The /access/check endpoint should support bulk checks in one request to reduce round trips. Batch up to 100 checks, return an array of results.

Google Zanzibar / ReBAC Pattern

Zanzibar stores relation tuples: (object#relation@user). Examples:

doc:readme#viewer@user:alice
doc:readme#owner@user:bob
folder:eng#viewer@user:alice
doc:readme#parent@folder:eng   # doc is in folder

# Namespace config defines how to expand "viewer" on a doc:
# viewer = owner | editor | (parent->viewer)
# This means: viewer of doc = union of owners, editors,
# and anyone who is viewer of parent folder

The check algorithm is a graph traversal: expand the permission expression recursively, checking tuples until you find one matching the user or exhaust all paths. Zanzibar uses a distributed cache (called “leopard”) and zookies (consistency tokens based on Spanner timestamps) to avoid serving stale results from cache after ACL writes.

Scale Considerations

Read path: access checks are extremely read-heavy. Target p99 < 5ms for cached checks, p99 < 20ms for cache misses. Use Redis cluster with read replicas. Pre-warm cache on login by loading all user roles.

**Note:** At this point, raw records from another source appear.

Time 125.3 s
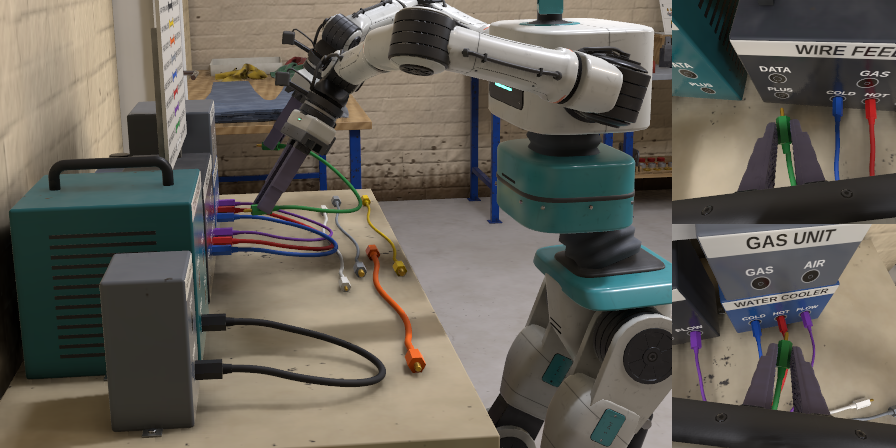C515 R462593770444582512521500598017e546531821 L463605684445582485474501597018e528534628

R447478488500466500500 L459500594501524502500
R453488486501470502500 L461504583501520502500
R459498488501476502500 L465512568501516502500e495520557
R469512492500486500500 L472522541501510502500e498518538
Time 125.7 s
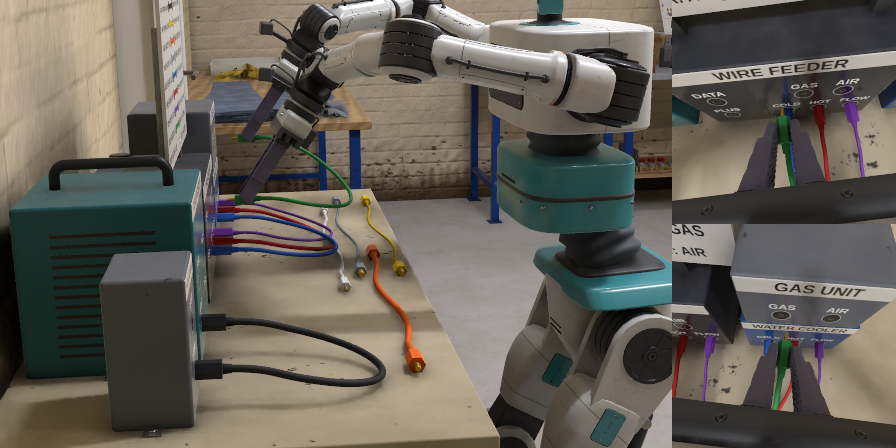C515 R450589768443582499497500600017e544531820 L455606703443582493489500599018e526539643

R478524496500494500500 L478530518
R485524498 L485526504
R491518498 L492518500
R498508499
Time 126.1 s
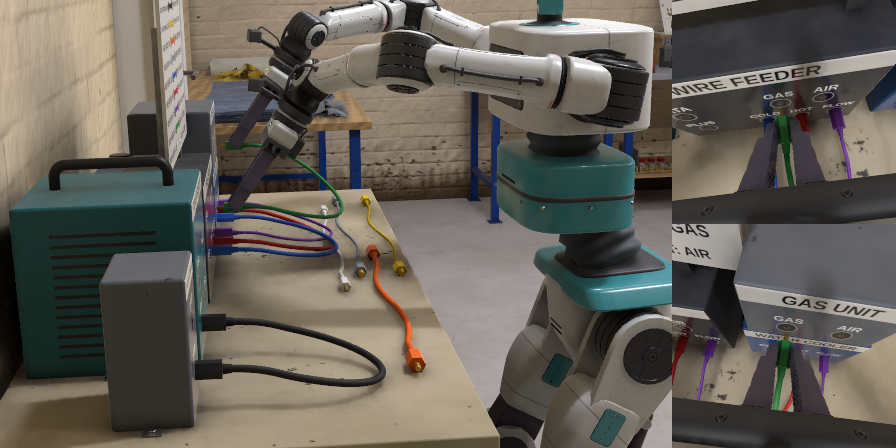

Write path: role assignments are infrequent (admin operations). Write to primary DB, invalidate cache synchronously, audit log asynchronously via queue. Writes can tolerate 100-200ms latency.

Hot users: a superadmin user’s cache entry gets evicted and re-fetched frequently. Consider a local in-process cache (LRU, 1000 entries, 30s TTL) in front of Redis to absorb spikes.

Scale numbers for interviews: 10k RPS of access checks, 99% cache hit rate, 100 cache nodes each handling 10k ops/sec = comfortable headroom. DB only sees 100 RPS on cache misses.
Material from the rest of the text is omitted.